Paul’s words in Thessalonians have something to teach us about the will of God: does the Father want outward compliance or a heart capable of expressing his will and doing it naturally?  Of course, it’s always better to obey than not to obey, but I think he’s after more than mere obedience--he knows thankfulness is the best thing for us. He knows that when our hearts respond with prayers of joy and gratitude to the situations of life, we are responding out of Christlessness and not simply parroting the company line. 
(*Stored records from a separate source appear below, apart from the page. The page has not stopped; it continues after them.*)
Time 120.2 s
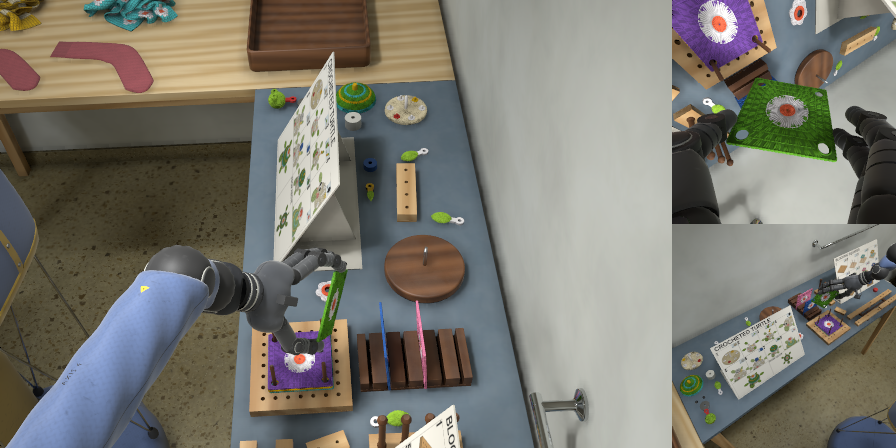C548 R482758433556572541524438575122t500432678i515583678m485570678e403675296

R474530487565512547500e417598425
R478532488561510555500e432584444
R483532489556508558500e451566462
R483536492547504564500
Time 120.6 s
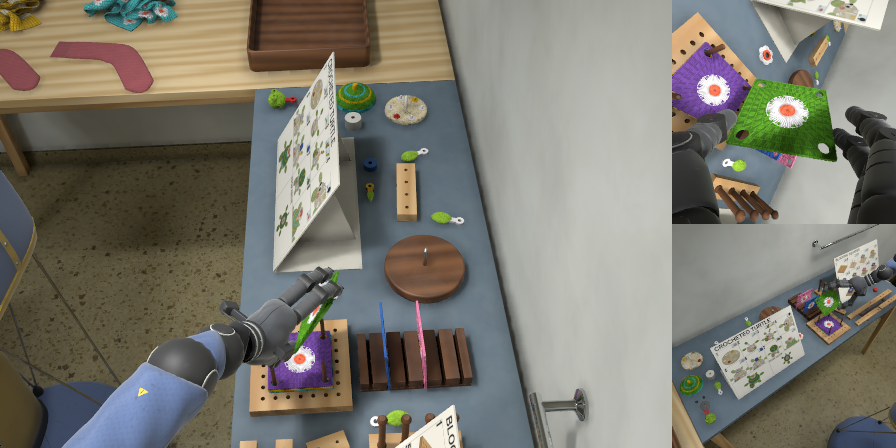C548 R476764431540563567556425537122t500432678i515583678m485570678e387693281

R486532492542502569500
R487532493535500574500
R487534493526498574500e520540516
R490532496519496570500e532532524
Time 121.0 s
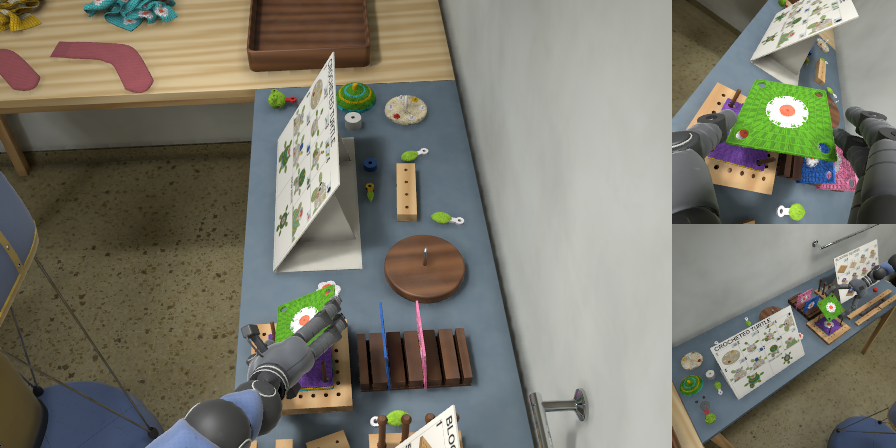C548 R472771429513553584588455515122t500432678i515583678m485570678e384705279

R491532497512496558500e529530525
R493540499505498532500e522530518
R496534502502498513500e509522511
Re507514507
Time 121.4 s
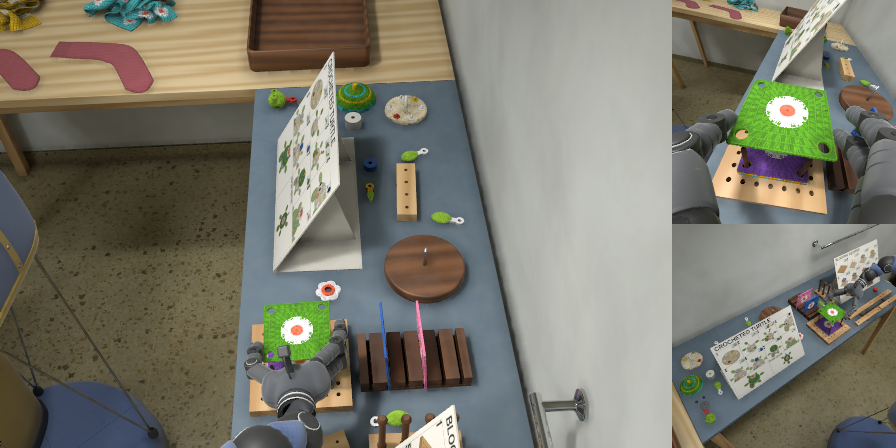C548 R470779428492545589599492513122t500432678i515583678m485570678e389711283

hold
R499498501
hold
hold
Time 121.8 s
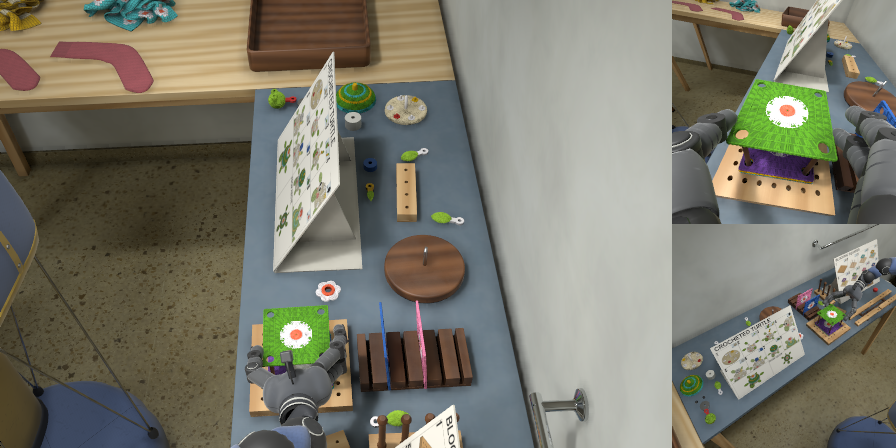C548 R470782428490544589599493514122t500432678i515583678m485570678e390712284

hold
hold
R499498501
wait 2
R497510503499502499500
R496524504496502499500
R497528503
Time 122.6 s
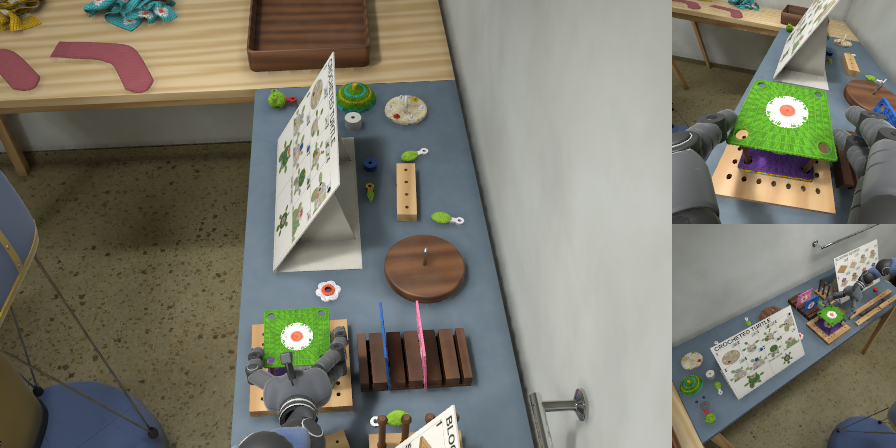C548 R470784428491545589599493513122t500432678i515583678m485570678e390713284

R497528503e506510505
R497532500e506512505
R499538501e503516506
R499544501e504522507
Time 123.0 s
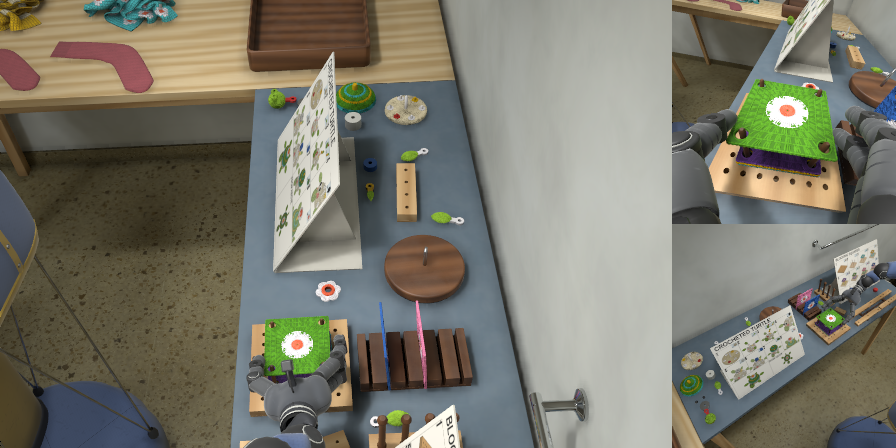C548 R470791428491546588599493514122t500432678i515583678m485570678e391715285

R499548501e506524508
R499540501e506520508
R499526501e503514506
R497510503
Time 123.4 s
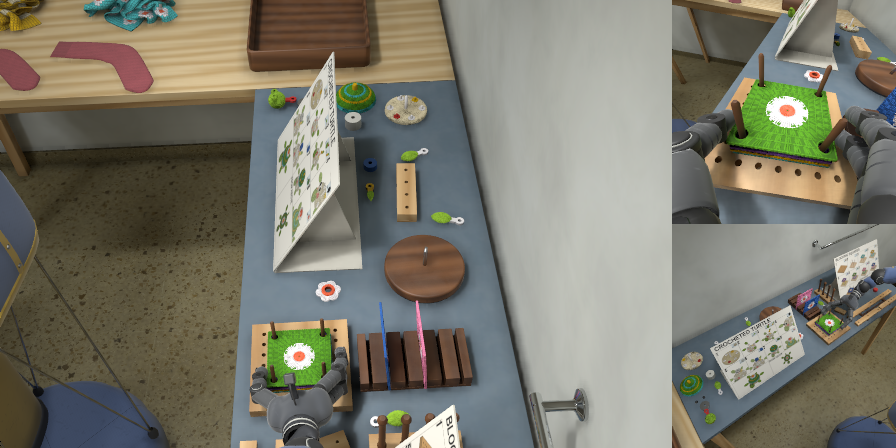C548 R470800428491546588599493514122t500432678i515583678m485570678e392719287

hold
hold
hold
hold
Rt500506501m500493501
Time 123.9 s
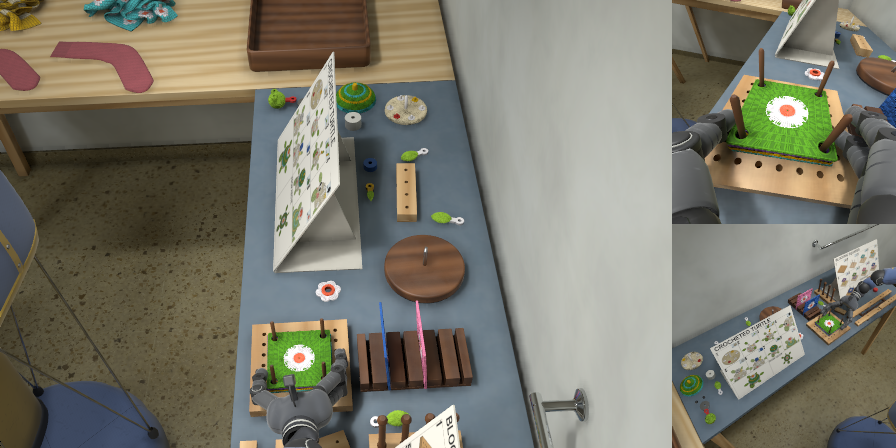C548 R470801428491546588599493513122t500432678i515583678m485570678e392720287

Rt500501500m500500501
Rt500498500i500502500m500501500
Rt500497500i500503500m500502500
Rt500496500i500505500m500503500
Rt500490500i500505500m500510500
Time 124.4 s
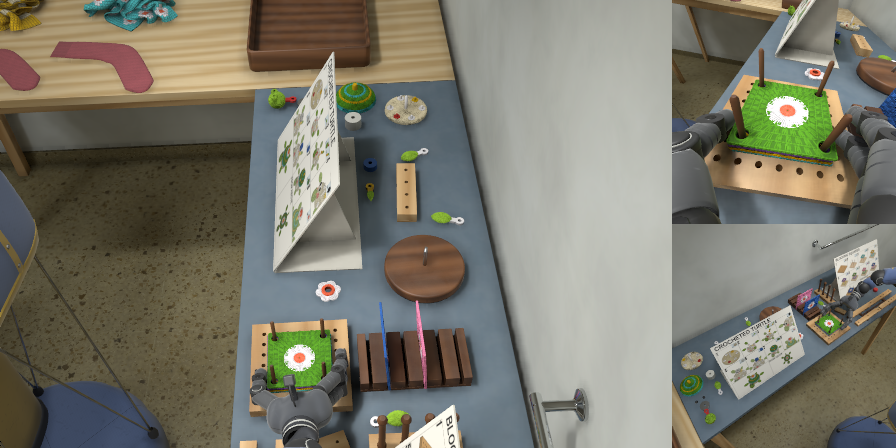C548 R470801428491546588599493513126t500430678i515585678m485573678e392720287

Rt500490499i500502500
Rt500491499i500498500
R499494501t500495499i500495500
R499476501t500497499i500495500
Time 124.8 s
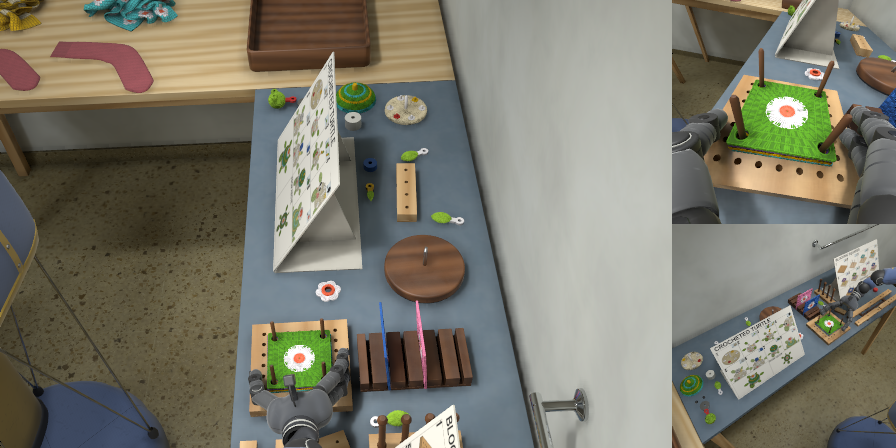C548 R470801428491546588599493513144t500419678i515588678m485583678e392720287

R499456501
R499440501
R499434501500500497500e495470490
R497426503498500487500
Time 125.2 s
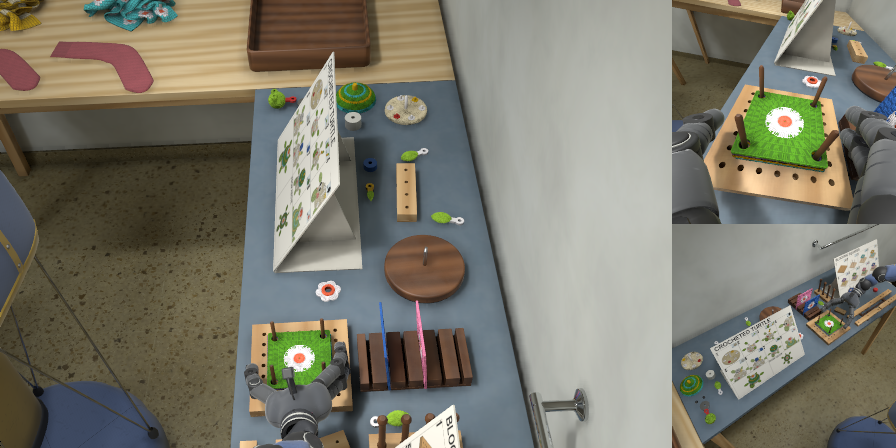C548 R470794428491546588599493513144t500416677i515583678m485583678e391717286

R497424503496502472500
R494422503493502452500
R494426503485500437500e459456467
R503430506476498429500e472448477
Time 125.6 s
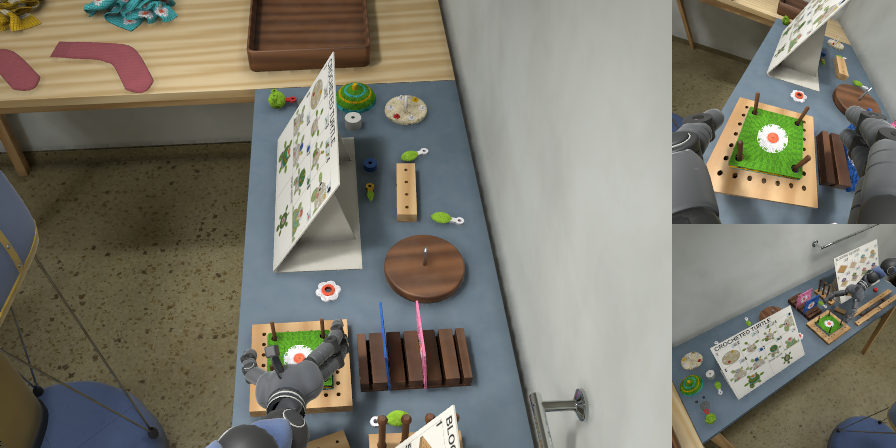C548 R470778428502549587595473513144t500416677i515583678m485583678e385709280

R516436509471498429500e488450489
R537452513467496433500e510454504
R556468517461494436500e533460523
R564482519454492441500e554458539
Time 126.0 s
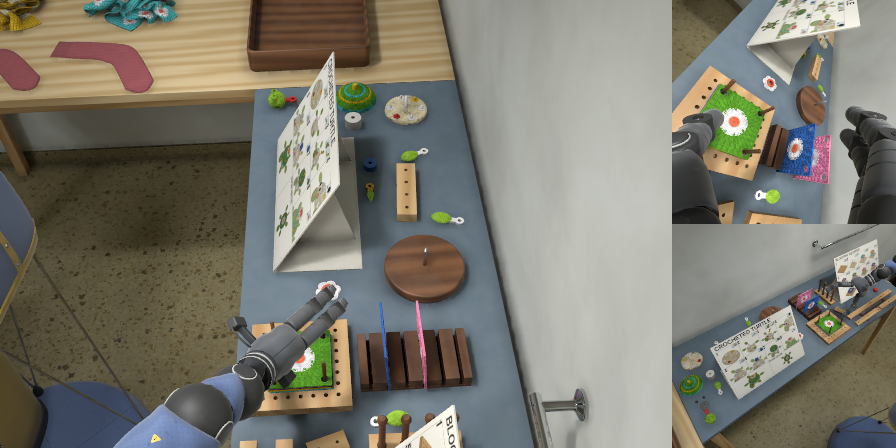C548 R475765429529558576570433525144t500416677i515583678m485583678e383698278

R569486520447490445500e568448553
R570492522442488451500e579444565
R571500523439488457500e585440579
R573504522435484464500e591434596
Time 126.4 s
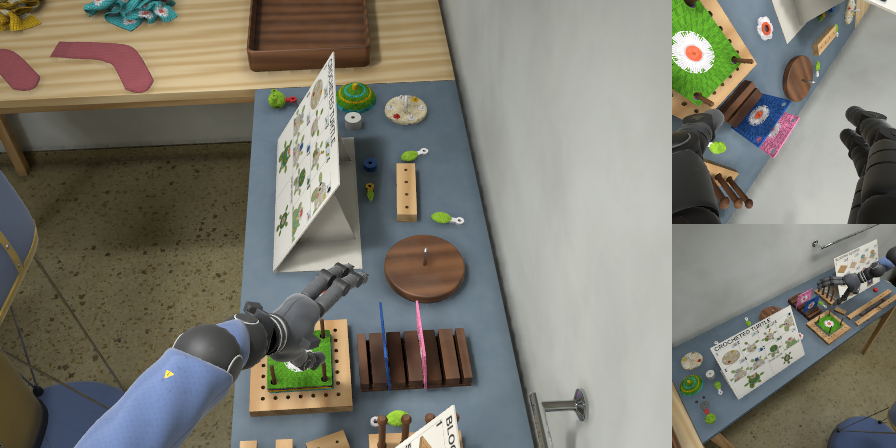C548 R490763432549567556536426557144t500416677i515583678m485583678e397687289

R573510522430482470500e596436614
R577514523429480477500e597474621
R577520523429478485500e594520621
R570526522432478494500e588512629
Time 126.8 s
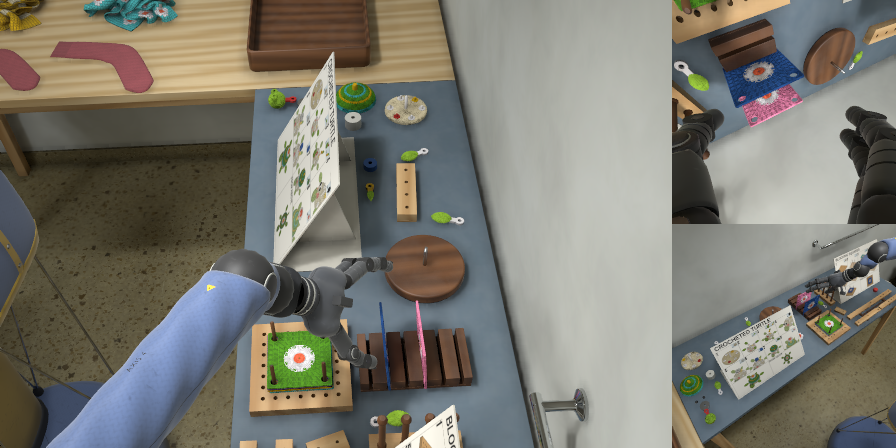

Rather than hearing thankfulness as a command, perhaps we can hear it as an invitation:
Let the peace of Christ rule in your hearts, since as members of one body you were called to peace. And be thankful. Let the message of Christ dwell among you richly as you teach and admonish one another with all wisdom through psalms, hymns, and songs from the Spirit, singing to God with gratitude in your hearts. Colossians 3: 15 - 16)
God is not honored when we tell him what we think he wants to hear--even though we don’t believe it. He knows better. He is honored (and we are healthiest) when our hearts and minds flow naturally with his. In this season we do well to recognize that included in the flow is a heart-condition called thankfulness.